歩きながら、櫻井が神崎に話しかけてきた。
「それにしても今年はいろんなことがあったよな」
「そんな会話、この前に別の奴としたな」
「でも、去年はなんもなかったよ」
「俺にとってはお前のせいで色々あったけどな」
「それについてはありがとうと伝えておく」
「彼女でも作ったらどうだ、落ち着くかもしれんぞ」
「どうだろ、その子が他の子から何かされるか、不安でしょうがなし、無理かな」
「それに関しては、否定が出来んな、迷惑な連中だ」
「俺もそこに関しては否定できないな、好意の裏返しではあるんだけどね」
「着いたみたいだな」
「そうだね」
神社に着くと櫻井と同じような考えの人たちが集まっていた。屋台なども開かれていた、どうやらそこら辺で辺りの人は時間を潰してるようだった。
「あと、10分か、どうする櫻井」
「別に、普通に待てっていいんじゃないかな、どうせ、屋台の食ベ物とか神崎は食べないでしょ」
「当たり前の事を聞くな」
「それにしても神崎の事が周りにばれたら、俺の非じゃないぐらいの人集まるだろうな~」
「そんな怖いこと言うなよ」
「でもいつかはそうなるだろ」
「出来れば高校生活ぐらい静かに暮らしたいんだが」
「今でも静かに暮らせてると思ってるの?」
「そこについては否定したいんだが、否定できん。そう言えば、残りの2人をよく呼ばなかったな。お前なら呼ぶかと思ってた」
「もちろん、連絡したよ、2人とも都合が合わなかっただけだよ」
「呼んだのかよ」
「そらもちろん」
「頼むから、せめて平和な初詣にさせてくれよ」
「え、別に2人が居ても視線とかは変わらないでしょ、なら、いなくなろうが、変わらないよ」
「よし、今度からは1人で来ることにする」
「そんなことあの2人が許すとは思えないけどな」
「くっ」
突然、周りが騒ぎ出した、どうやら、会話をしている内に0時の時間が過ぎたようだ。

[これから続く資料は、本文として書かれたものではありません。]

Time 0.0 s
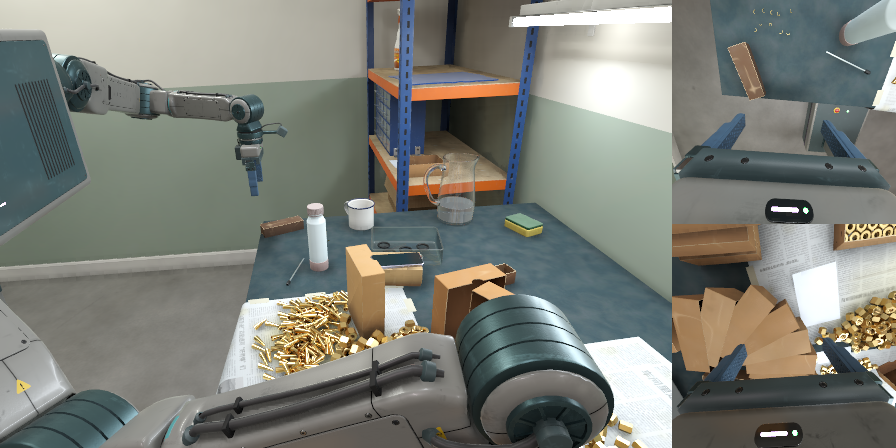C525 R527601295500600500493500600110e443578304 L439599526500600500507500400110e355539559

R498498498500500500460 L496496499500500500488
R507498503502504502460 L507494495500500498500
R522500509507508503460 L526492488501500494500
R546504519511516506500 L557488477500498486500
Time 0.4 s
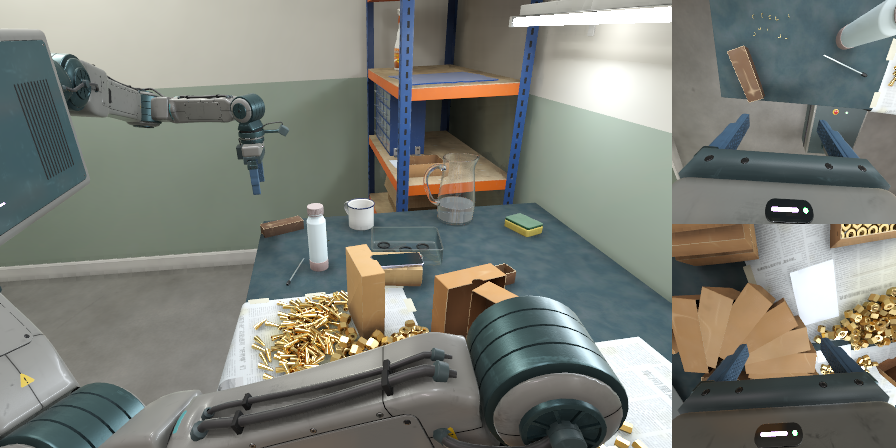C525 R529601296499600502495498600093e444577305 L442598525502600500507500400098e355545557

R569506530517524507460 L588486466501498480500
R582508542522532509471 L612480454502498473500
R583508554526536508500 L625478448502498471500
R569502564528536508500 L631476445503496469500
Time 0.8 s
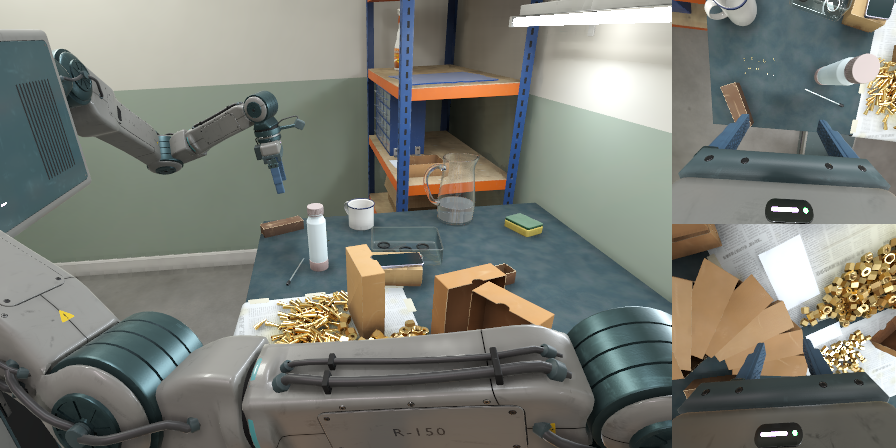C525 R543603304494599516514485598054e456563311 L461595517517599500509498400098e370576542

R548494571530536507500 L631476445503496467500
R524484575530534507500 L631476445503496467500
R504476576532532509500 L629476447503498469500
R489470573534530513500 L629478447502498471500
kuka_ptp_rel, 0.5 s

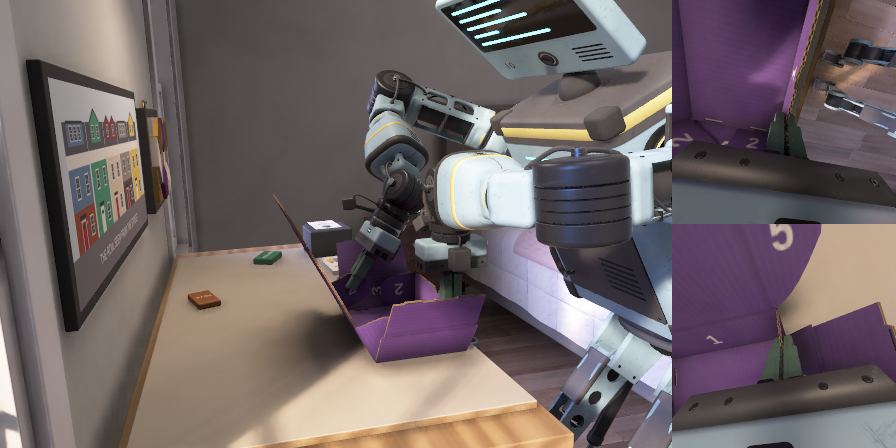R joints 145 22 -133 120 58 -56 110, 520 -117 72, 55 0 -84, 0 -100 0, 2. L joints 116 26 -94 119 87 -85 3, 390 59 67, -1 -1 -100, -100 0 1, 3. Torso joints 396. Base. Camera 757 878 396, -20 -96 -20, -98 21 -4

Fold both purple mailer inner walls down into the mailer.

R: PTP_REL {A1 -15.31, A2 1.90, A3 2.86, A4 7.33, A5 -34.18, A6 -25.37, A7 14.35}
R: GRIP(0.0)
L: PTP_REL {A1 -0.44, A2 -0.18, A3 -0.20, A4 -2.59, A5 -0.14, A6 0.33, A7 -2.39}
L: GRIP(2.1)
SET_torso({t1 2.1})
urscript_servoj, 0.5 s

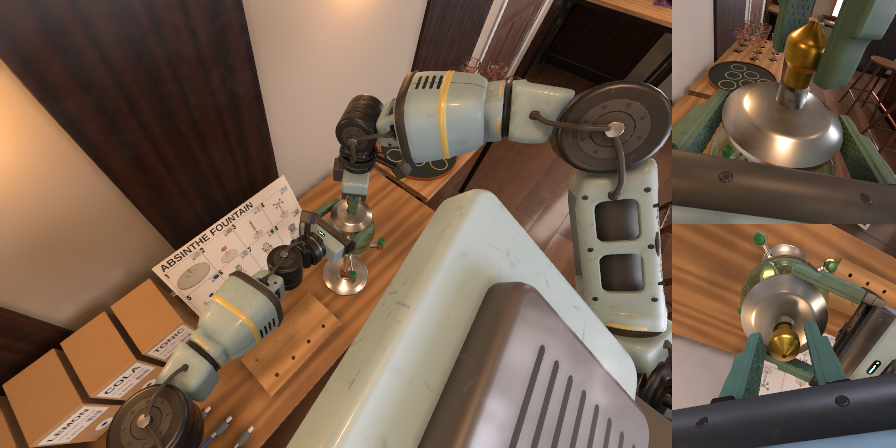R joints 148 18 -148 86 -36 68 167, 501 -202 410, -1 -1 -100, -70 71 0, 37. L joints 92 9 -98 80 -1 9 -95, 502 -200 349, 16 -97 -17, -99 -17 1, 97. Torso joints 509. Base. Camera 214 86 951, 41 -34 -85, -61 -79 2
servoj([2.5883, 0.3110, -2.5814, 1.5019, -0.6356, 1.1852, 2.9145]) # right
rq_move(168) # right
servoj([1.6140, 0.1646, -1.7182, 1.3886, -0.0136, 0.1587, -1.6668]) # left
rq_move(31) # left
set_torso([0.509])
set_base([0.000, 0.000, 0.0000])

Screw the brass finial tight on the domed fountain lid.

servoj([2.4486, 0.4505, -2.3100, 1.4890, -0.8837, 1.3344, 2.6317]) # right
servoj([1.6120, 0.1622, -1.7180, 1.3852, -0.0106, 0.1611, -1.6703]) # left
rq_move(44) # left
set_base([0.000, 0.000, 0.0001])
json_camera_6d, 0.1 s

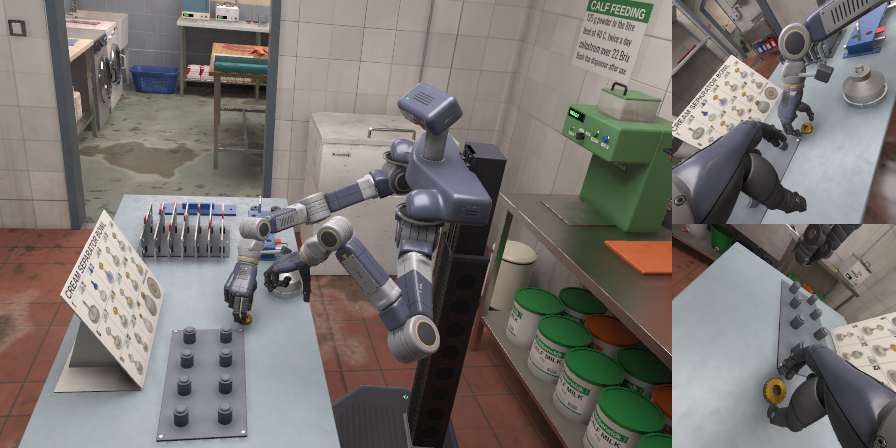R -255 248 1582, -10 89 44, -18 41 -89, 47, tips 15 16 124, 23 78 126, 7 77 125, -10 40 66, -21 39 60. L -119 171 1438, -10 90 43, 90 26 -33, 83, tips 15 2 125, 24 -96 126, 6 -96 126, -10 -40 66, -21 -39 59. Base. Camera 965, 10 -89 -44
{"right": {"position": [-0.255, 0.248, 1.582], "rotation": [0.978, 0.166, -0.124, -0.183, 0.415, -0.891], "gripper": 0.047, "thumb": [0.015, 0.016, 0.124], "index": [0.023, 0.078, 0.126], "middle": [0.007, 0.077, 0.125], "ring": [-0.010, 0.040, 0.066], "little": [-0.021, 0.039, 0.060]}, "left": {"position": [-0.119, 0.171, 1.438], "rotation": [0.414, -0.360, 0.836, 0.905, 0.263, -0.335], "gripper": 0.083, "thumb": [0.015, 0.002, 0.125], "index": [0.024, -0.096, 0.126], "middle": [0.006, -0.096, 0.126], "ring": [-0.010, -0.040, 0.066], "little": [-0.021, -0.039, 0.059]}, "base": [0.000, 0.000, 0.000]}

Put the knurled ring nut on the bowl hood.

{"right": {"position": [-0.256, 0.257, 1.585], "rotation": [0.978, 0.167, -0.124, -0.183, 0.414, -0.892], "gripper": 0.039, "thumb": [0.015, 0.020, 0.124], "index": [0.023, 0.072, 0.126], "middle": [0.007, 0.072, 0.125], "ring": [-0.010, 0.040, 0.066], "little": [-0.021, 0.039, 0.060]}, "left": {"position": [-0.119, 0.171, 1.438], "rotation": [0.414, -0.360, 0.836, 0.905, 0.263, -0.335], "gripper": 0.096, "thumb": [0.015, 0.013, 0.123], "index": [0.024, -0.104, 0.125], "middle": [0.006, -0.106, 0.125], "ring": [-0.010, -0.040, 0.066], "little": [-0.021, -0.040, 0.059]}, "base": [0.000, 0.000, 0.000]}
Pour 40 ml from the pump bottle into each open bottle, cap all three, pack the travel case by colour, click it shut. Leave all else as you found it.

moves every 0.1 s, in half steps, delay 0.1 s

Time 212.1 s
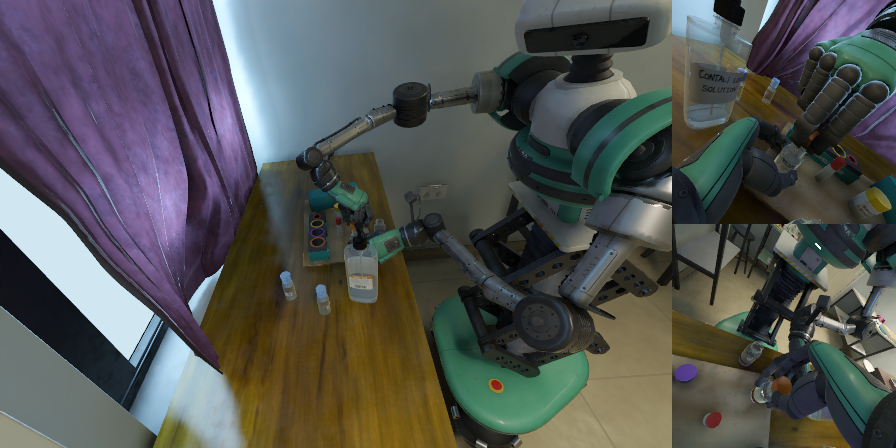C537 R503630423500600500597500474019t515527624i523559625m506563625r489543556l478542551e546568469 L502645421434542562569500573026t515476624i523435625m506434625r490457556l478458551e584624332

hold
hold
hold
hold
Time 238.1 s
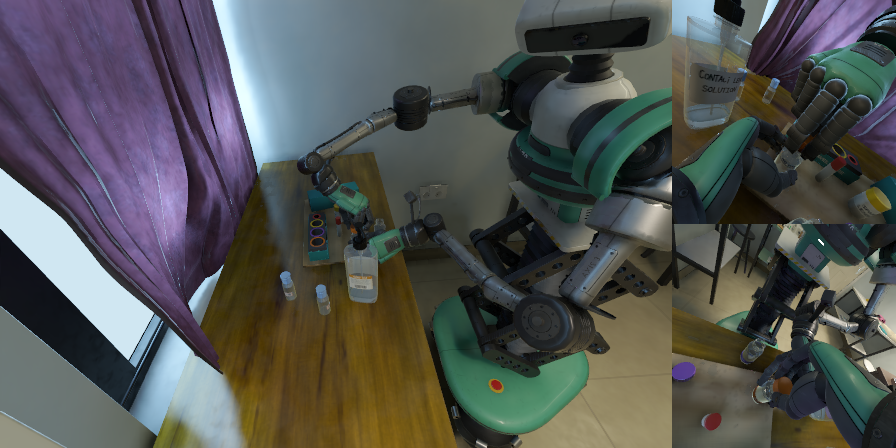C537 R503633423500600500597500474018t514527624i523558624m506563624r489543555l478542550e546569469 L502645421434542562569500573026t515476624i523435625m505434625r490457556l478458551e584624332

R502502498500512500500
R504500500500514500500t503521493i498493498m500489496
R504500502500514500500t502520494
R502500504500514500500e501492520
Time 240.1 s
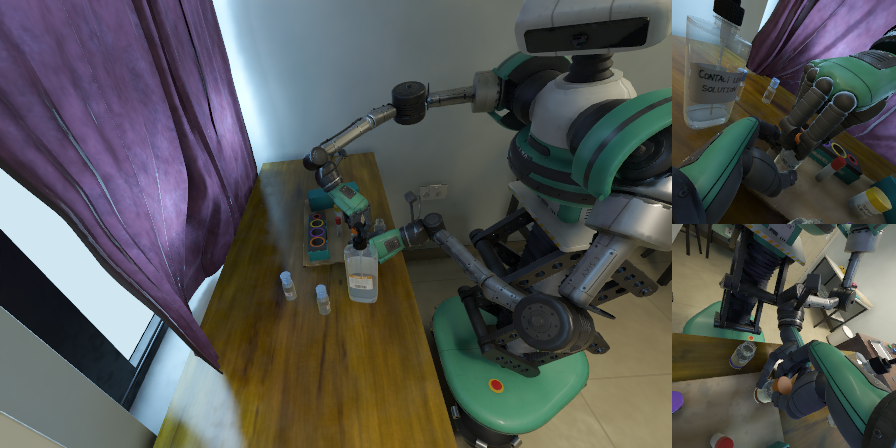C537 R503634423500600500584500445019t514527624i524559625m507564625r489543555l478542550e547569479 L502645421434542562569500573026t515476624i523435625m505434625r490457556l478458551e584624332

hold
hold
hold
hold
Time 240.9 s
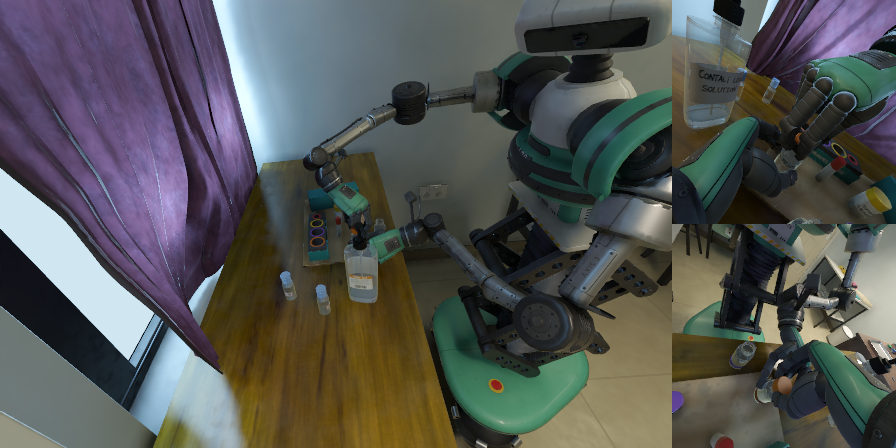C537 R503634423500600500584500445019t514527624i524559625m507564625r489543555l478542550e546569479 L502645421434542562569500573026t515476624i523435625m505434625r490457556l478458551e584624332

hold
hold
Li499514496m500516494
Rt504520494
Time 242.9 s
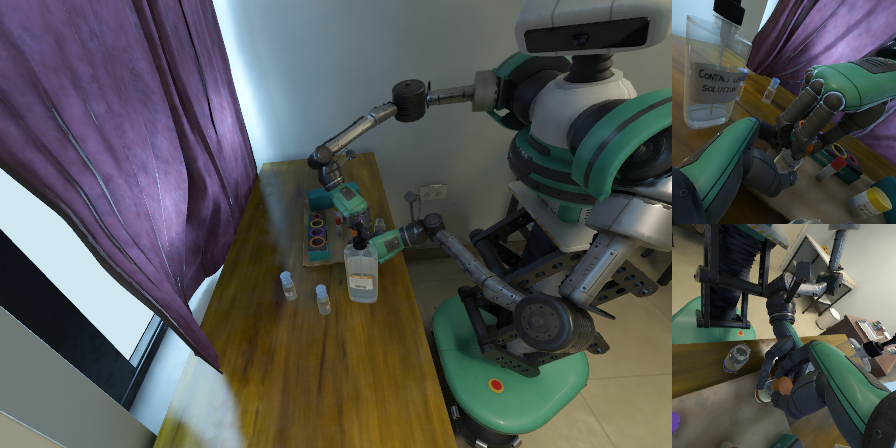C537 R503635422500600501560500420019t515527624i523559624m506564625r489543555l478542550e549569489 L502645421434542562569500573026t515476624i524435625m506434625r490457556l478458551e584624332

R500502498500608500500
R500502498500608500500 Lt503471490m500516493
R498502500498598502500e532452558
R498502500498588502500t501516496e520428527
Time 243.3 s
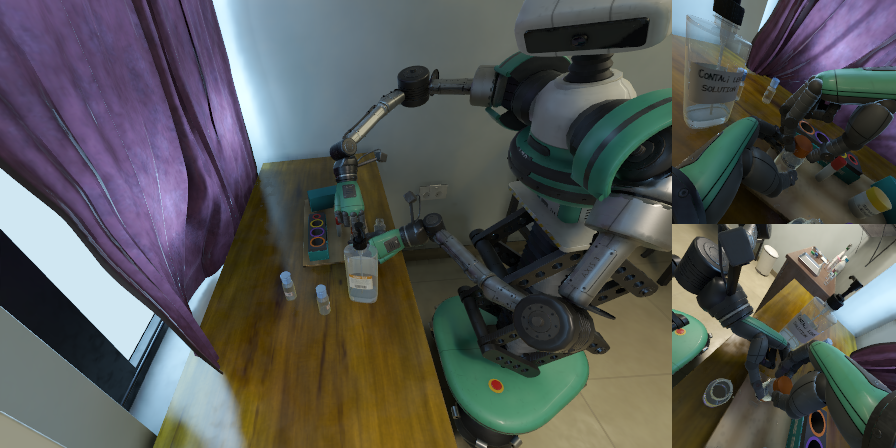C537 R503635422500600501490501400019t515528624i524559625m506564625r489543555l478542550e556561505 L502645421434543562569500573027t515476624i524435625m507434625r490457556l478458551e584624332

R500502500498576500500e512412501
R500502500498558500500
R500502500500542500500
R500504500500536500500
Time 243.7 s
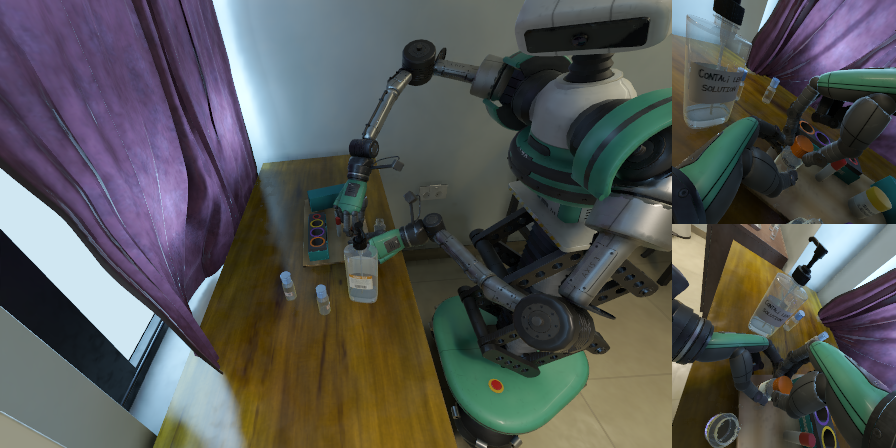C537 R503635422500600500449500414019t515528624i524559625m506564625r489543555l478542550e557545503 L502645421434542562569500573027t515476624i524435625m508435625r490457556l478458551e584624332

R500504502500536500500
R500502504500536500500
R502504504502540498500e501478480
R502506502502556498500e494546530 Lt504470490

神社の賽銭の列がどんどん作られる。
「行こうか、神崎」
「もたもたしてても時間の浪費だ、ちゃっちゃと済ますか」
神崎たちも賽銭の列に加わる。場所が良かったのかすぐに順番が回ってくる。2人とも賽銭箱に金を放り、二拝二拍手一拝を綺麗にこなした。
(平和な一年になりますように)
「さて、帰るか」
「そうだね」
要件が直ぐんだ、2人はさっさと帰路に着くのだった。
帰り道の途中、神崎の電話が鳴った。名前は雫からだった。
「もしも・・」
「今すぐ、ネットを見なさい」
電話に出たと思ったら、大声で叫ばれた。
「どうしたんだ?」
「いいから、ネットを見なさい、何でもいいから、貴方の事が載ってるの」
そこで櫻井が自分の携帯を神崎に向けてきた。
そこにはユウの正体が神崎優であることがニュースで上がっていた。